In the early days of radio, the corporate sponsor was closely affiliated with the program, such as the “General Motors Symphony”, “Ford Sunday Evening Hour”, “Chesterfield Hour”, and the “Heinz Hall of Fame”. Many early television programs followed the same model, which carries forward to today in the form of the “Hallmark Hall of Fame” (which happened to air a program last night). And now that content producers and broadcasters are searching for effective ways to fund programming on the Web, it may be that we’ll see a return to this sort of “branded” show.
NBC Universal issued a press release last week announcing a new production unit that will partner with ad agency Omnicom to “develop and produce brand-centric, quality digital content experiences” that will be distributed on NBC Universal’s various Web sites. Two projects are already underway, with “Gemini Division” slated to premiere this summer, and “Woke Up Dead”. The company plans to have client products “organically integrated” into the program content.
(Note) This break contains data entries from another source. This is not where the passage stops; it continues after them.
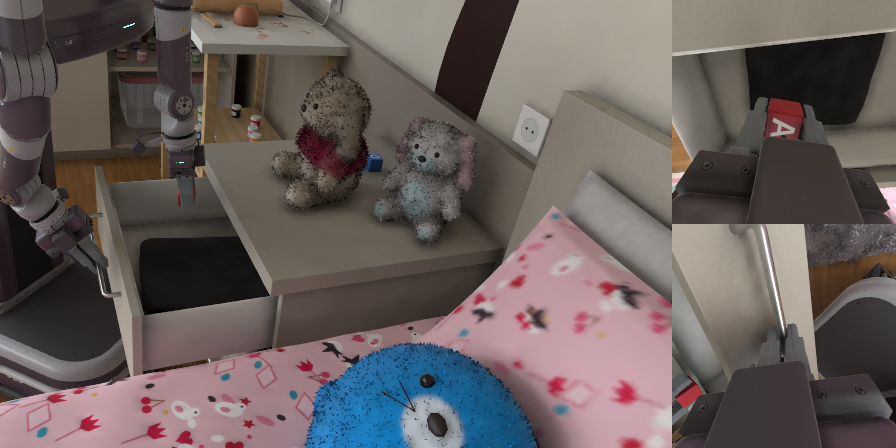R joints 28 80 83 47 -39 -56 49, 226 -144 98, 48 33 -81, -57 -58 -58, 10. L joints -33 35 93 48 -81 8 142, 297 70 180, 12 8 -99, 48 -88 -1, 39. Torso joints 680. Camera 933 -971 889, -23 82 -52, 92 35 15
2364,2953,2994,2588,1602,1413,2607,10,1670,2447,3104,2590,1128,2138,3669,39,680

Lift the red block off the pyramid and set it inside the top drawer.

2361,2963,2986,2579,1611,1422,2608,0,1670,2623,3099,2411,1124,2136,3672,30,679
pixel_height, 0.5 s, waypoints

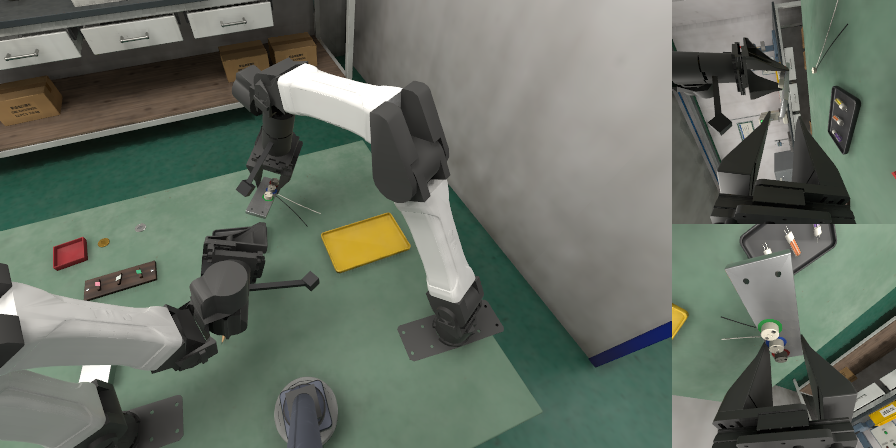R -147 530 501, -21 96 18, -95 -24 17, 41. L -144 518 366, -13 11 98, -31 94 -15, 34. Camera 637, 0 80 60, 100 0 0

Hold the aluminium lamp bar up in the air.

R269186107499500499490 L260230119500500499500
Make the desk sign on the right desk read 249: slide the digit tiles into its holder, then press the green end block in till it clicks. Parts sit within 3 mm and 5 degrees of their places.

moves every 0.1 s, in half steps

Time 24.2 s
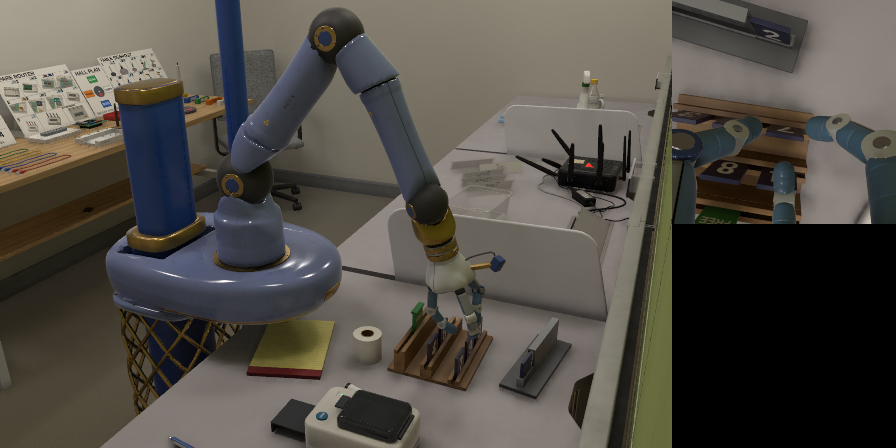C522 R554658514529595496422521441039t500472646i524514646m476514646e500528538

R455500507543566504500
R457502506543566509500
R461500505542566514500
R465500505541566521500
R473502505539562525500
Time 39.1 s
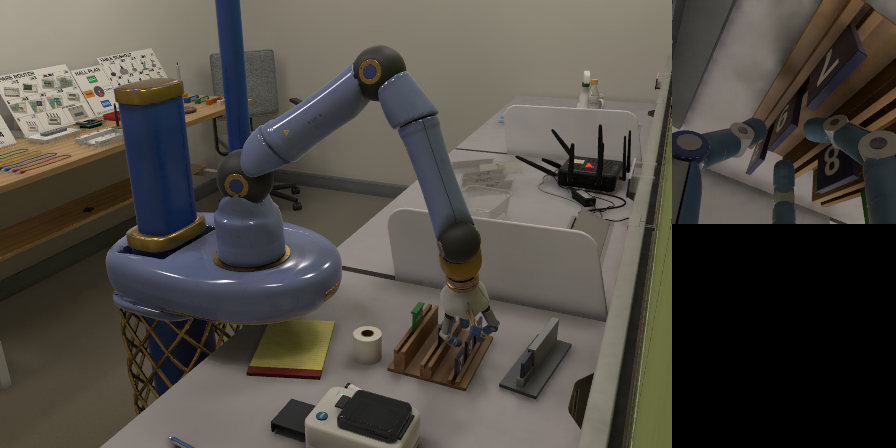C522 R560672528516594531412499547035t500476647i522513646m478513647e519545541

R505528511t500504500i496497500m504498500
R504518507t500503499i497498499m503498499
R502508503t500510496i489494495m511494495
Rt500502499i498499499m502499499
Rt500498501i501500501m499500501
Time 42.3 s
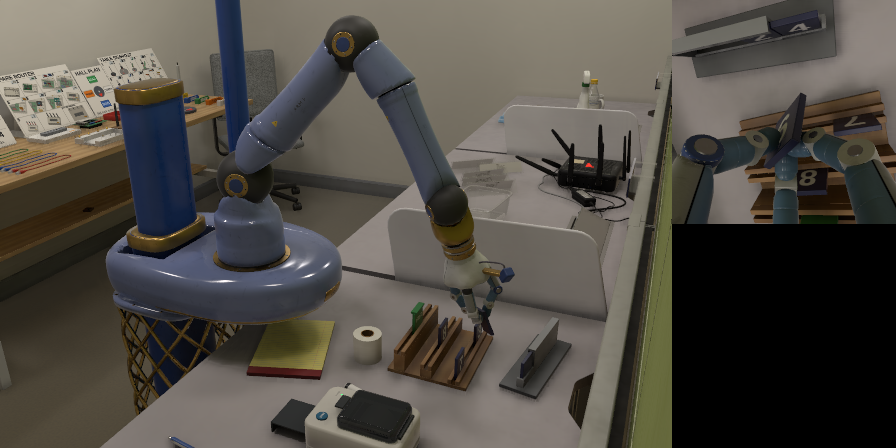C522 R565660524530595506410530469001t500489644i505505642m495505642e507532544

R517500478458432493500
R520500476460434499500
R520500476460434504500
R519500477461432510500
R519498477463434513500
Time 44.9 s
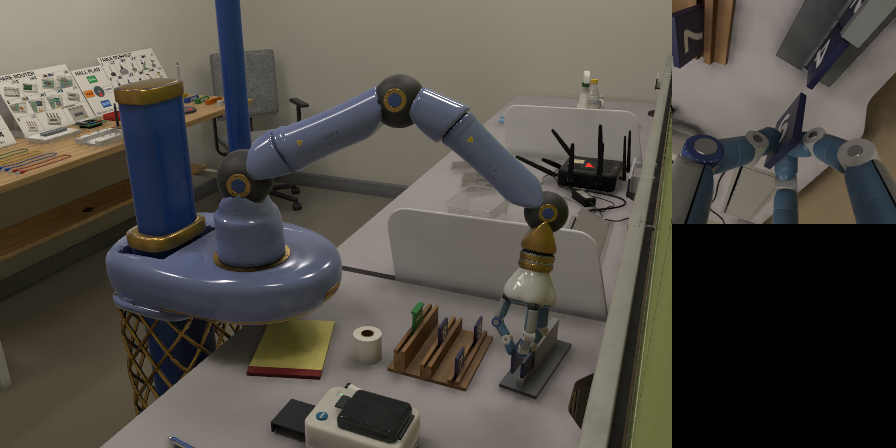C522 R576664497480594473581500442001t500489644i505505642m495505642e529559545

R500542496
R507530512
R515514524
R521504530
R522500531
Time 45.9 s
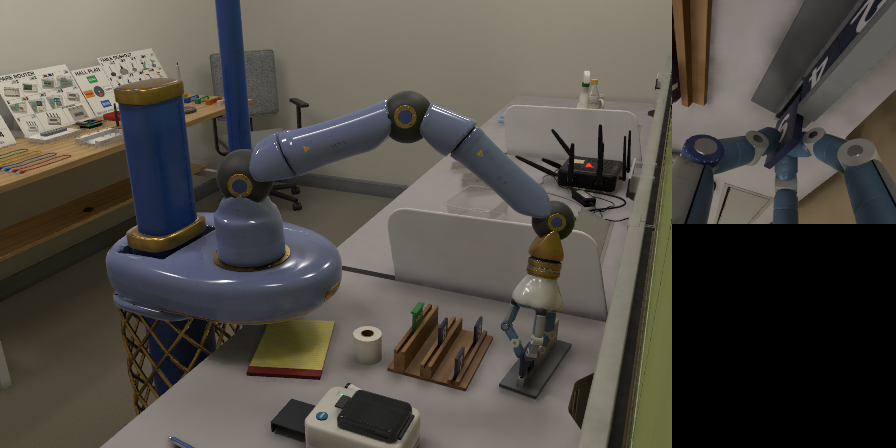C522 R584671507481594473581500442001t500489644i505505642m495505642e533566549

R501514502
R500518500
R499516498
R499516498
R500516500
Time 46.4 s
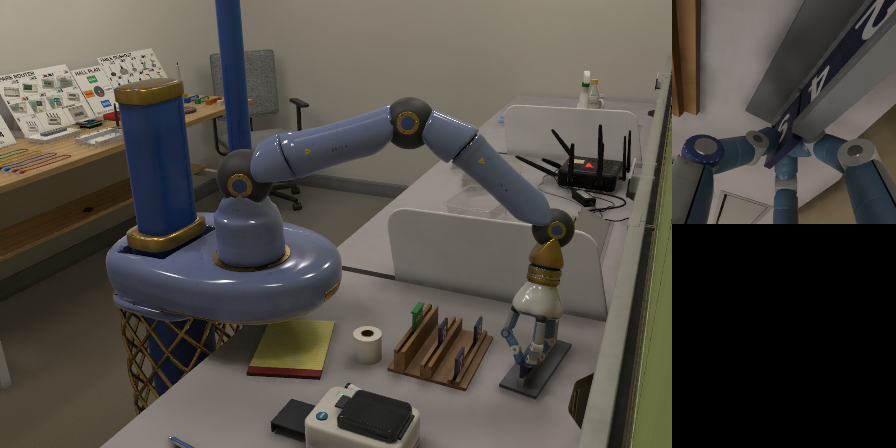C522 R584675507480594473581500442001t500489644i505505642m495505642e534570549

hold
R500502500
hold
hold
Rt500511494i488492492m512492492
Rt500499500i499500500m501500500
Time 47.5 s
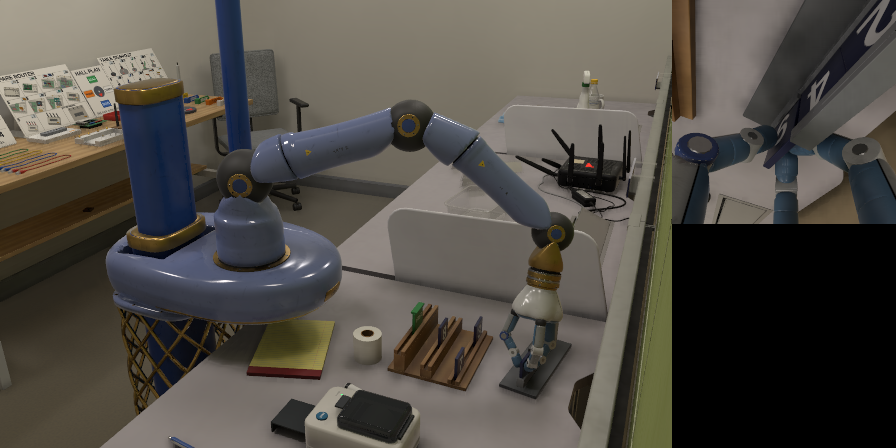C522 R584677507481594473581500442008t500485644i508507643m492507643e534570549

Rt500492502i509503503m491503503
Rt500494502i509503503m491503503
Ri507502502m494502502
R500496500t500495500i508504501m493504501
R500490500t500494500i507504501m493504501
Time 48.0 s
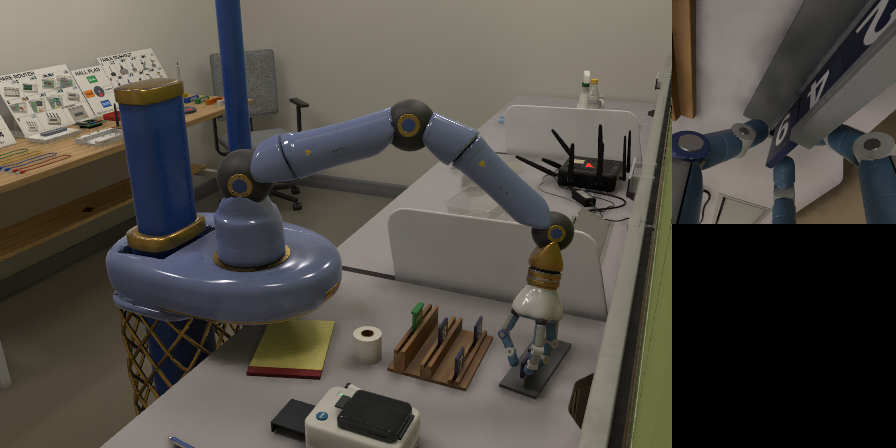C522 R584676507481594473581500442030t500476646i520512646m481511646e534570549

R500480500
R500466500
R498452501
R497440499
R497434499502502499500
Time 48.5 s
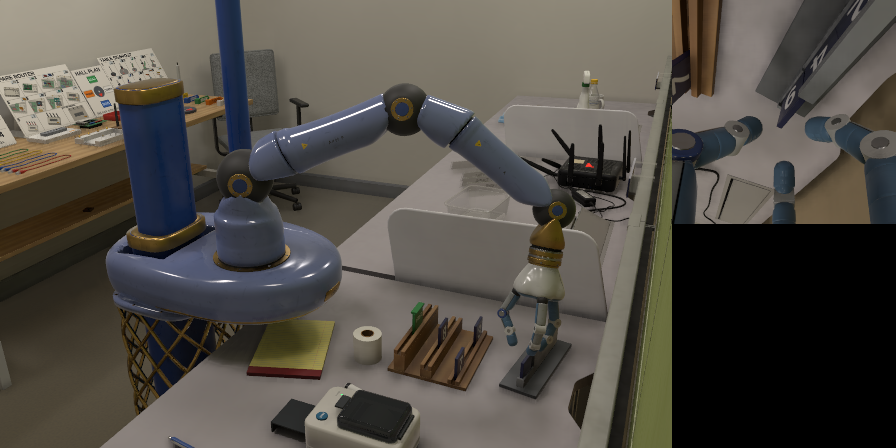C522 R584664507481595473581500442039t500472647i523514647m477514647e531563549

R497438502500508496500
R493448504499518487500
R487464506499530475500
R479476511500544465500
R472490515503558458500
Paid product placement is nothing new, either in broadcast television or even the movies. It is a little unusual to have an ad agency so closely tied to the creative development part of the process. The fact remains that it’s an expensive proposition to produce quality programming, whether it is to be distributed over the broadcast networks, through cinemas, on DVDs, or over the Internet. If the Web can deliver enough viewers of the desired demographics to these new programs, sponsors may be willing to foot the bill.